However, the yield of base oil is not ideal in the prior art, the product quality is not ideal enough, especially the obtained base oil can only reach API I base oil, and if II and III base oil is obtained, further processing is needed, so that the process is more complicated.
Disclosure of Invention
Aiming at the defects of the prior art, the invention provides a WSI high-pressure hydrogenation shape-selective isomerization-supplement refining method.
The technical scheme adopted by the invention is as follows:
a WSI high-pressure hydrogenation shape-selective isomerization-supplementary refining method comprises the following steps:
s1: mixing raw oil with hydrogen, heating, raising the temperature, and reacting in an isomerization dewaxing reactor filled with a shape-selective isomerization catalyst; after the reaction is finished, adjusting the temperature to be 260-280 ℃, and reacting for 60-80min through triethylamine chloroaluminate hydrochloride;
s2: mixing the reaction product of the isomerization dewaxing reactor with thiourea, separating to obtain a complex, feeding the complex into a supplementary refining reactor containing a refining reaction catalyst, and introducing hydrogen for reaction;
s3: the reaction effluent is subjected to gas/liquid separation to obtain a product.

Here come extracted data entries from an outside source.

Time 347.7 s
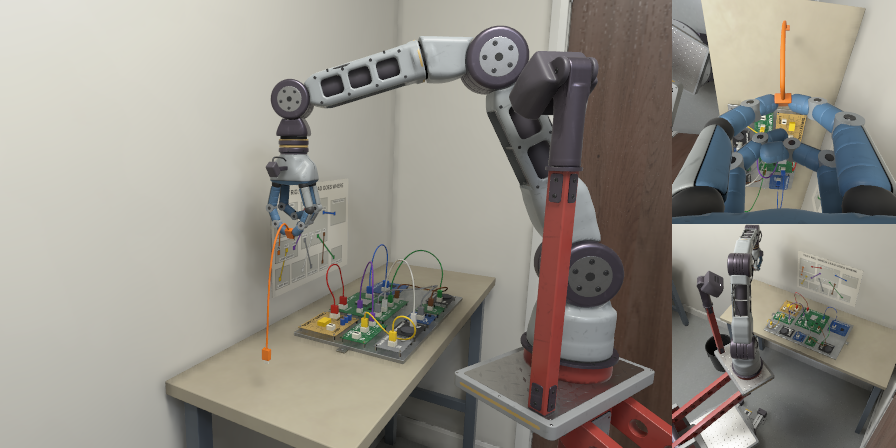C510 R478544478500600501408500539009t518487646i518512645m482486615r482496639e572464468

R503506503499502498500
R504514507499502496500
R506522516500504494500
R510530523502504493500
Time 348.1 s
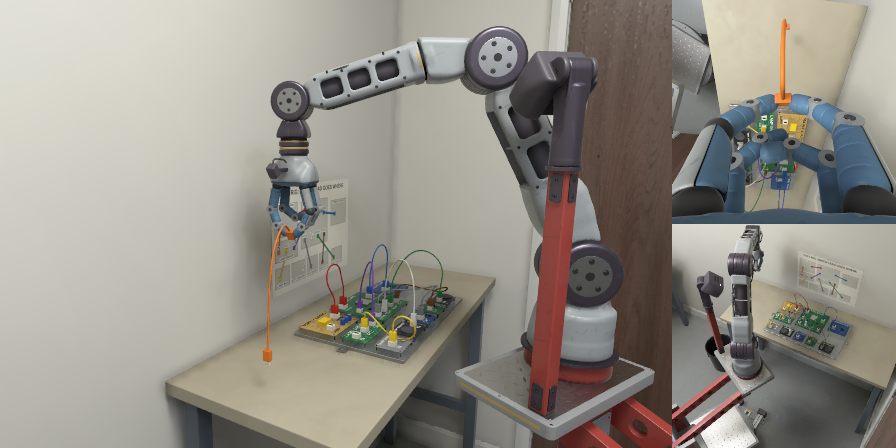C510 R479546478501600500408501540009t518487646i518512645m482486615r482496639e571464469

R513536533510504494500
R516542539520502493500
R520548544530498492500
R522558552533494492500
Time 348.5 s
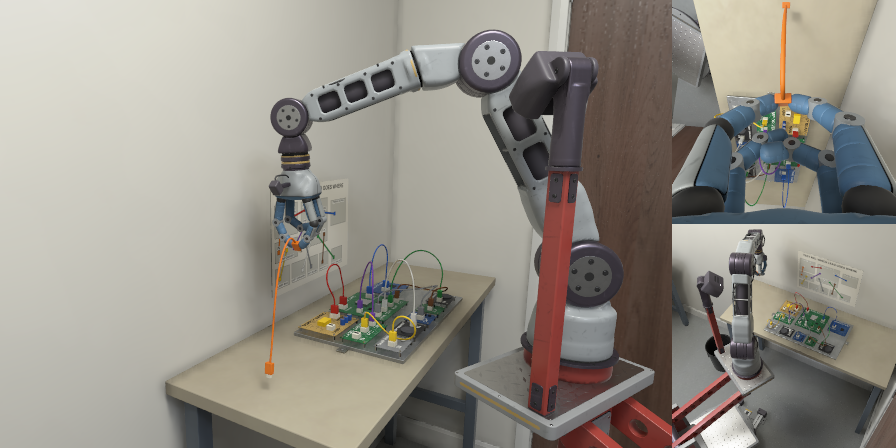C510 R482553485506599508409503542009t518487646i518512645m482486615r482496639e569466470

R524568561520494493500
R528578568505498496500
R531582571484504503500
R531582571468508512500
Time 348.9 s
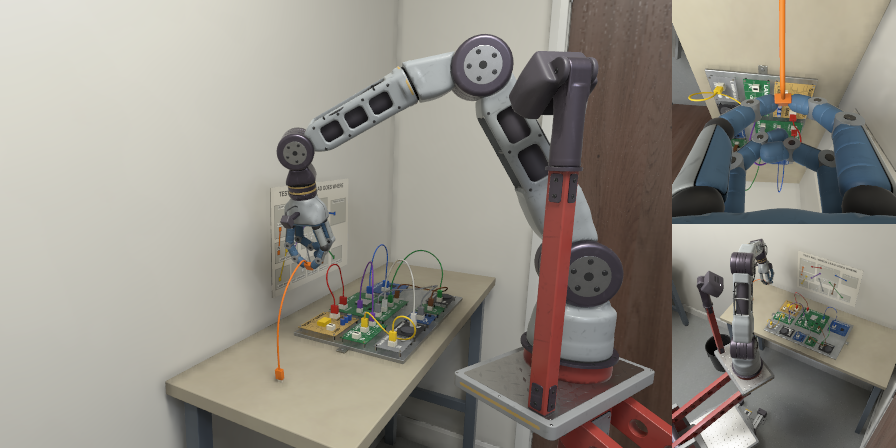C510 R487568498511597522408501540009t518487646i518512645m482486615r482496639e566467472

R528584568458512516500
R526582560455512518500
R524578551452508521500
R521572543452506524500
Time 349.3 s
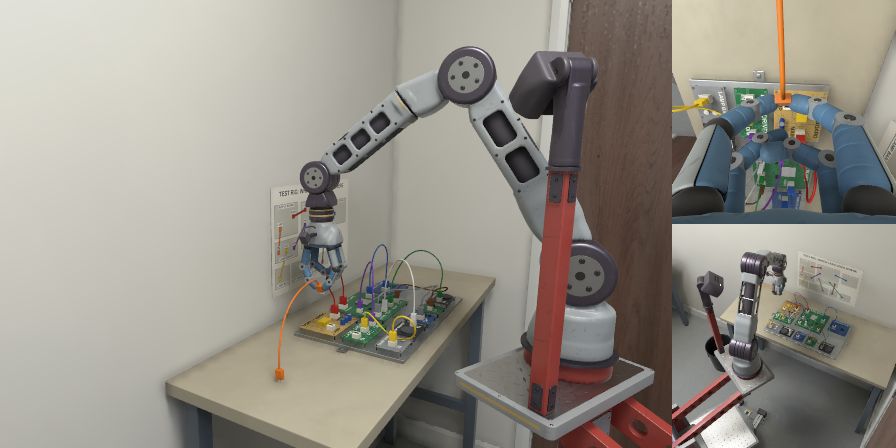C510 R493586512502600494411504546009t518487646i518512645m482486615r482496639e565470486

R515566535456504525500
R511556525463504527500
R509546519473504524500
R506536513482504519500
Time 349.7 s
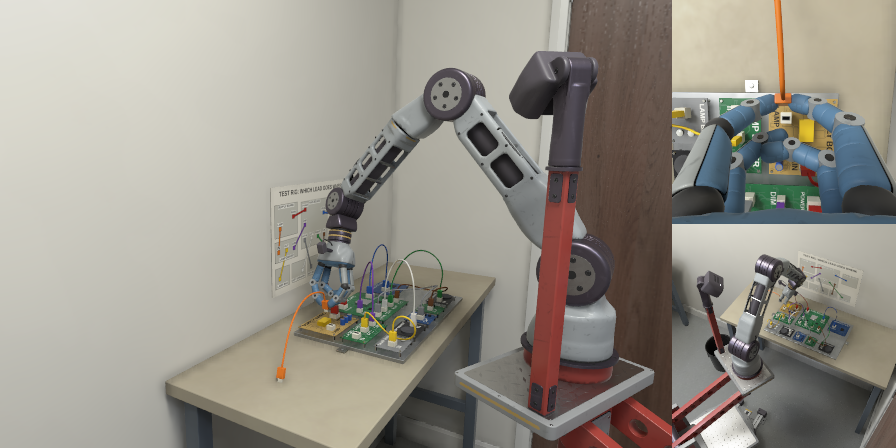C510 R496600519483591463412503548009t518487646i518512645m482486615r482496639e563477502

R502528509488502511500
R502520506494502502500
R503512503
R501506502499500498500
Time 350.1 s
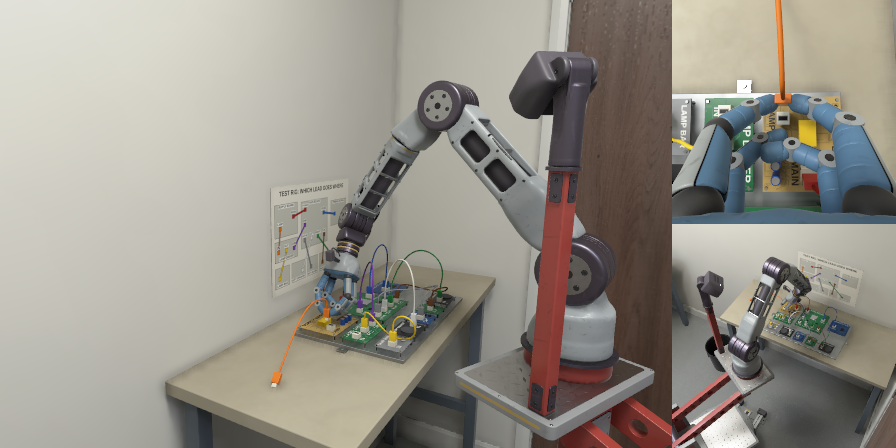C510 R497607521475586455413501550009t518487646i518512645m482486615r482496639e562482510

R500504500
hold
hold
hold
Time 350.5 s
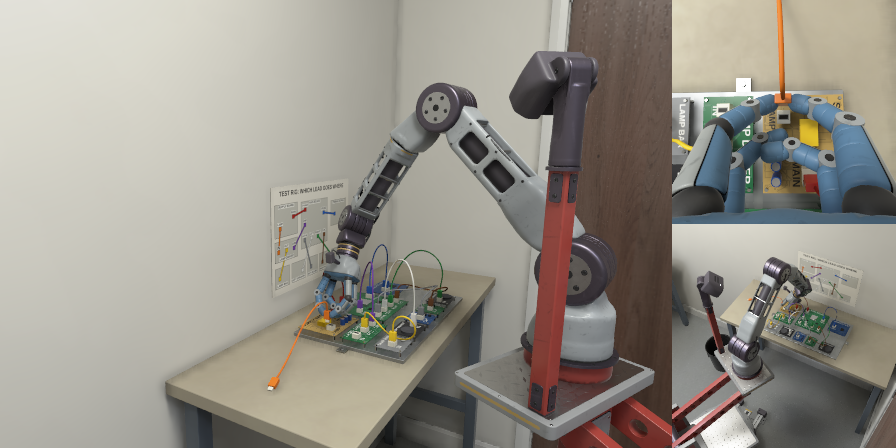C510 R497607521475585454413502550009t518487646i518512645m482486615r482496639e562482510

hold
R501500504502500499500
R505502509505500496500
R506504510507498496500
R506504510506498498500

Preferably, step S1 is: mixing raw oil with hydrogen, heating, raising the temperature, reacting in an isomerization dewaxing reactor filled with a shape-selective isomerization catalyst, controlling the temperature at 330-; wherein, the adding amount of the triethylamine chlorohydrate hydrochloride is 0.8-1.0% by volume ratio.
Preferably, the inlet temperature of the post-purification reactor in step S2 is 240 ℃ to 280 ℃, and the operating pressure is 16MPa to 18 MPa.

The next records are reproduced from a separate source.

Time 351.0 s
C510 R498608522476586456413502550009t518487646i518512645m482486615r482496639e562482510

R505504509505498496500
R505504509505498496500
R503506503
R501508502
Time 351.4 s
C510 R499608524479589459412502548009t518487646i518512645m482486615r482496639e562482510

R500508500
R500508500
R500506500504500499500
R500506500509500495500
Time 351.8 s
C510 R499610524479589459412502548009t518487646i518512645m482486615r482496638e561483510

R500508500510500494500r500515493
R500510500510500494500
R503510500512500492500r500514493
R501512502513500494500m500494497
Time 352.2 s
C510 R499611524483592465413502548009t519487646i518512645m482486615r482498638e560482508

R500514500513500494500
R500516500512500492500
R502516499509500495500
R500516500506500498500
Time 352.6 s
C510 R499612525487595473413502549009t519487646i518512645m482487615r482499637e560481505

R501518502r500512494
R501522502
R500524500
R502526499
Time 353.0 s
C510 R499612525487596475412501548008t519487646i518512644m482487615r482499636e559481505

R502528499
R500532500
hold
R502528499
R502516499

Preferably, the thiourea is used in an amount of 0.5 to 1% by volume.
Preferably, the shape selective isomerization catalyst is formed by combining a catalyst a and a catalyst b, wherein the carrier of the catalyst a is H- β molecular sieve and gamma-Al2O3The catalyst a is formed by combining Pd, Pt, Co, Ni and Mo as active components; catalyst b is a commercially available SLD-821 catalyst.

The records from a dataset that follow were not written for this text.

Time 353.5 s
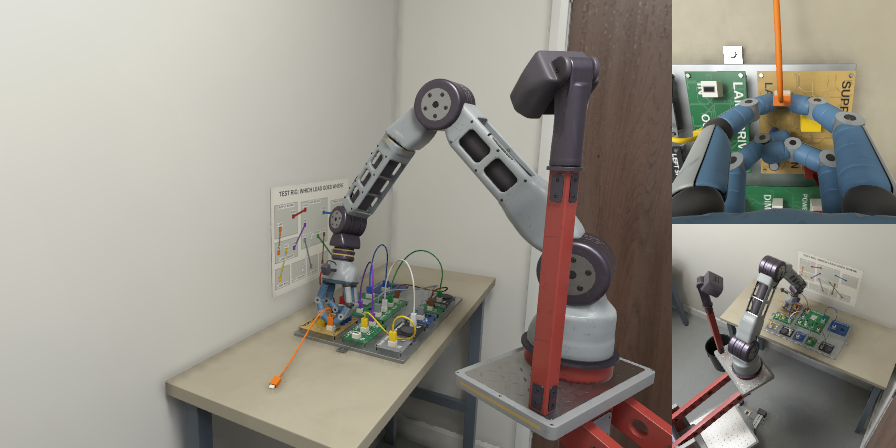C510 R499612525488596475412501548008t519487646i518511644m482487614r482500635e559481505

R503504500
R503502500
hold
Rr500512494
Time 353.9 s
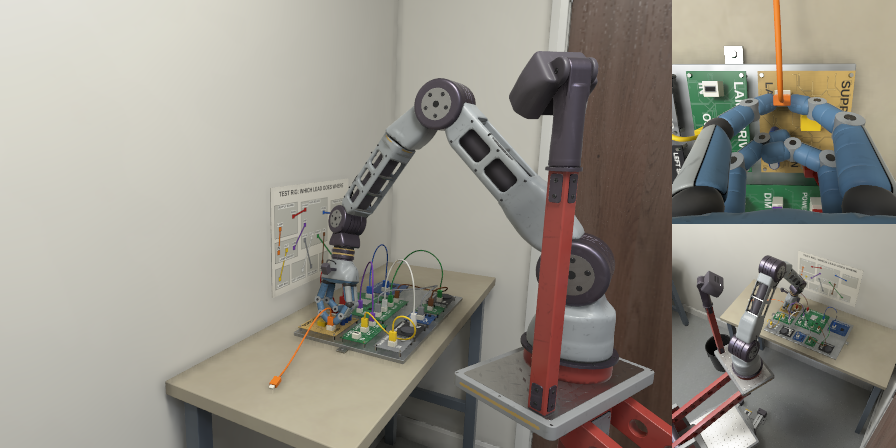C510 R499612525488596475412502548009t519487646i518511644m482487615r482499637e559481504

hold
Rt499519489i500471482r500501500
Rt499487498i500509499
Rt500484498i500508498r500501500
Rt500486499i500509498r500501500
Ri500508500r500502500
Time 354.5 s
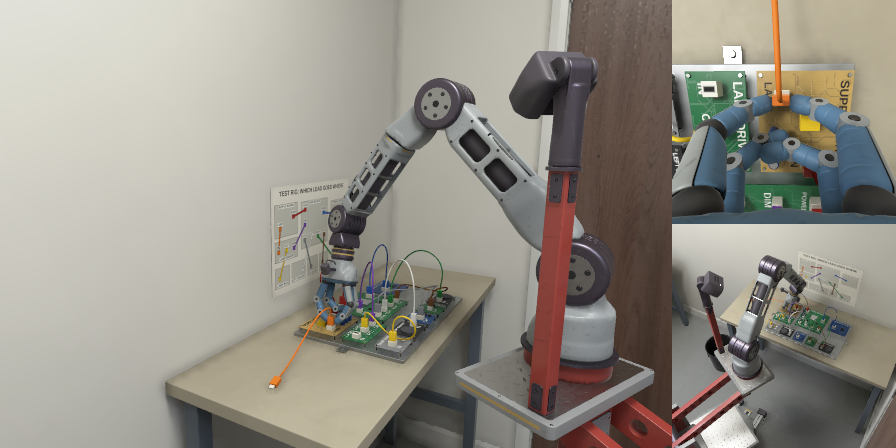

Preferably, the refining reaction catalyst is hollow carbon spheres and gamma-Al2O3The mixture of (A) is a carrier, and the active components of the catalyst are Pd, Fe, Co, Ni and P elements.
Compared with the prior art, the invention has the beneficial effects that:
1. thiourea is added into the supplementary refining reactor and can form complex with isoalkane, and the complex is separated and decomposed at high temperature to obtain high purity isoalkane component.
2. The invention adopts mixed type shape selective isomerization catalyst in the isomerization dewaxing reaction process, and adds ionic liquid catalyst triethylamine chloroaluminate hydrochloride after the reaction is finished, and the composition of oil products can be changed through the synergistic action of various catalysts, so that non-ideal components can form ideal components of lubricating oil, impurities such as sulfur, nitrogen, olefin, aromatic hydrocarbon and the like are removed, and then the lubricating oil base oil is produced through fractionation and cutting.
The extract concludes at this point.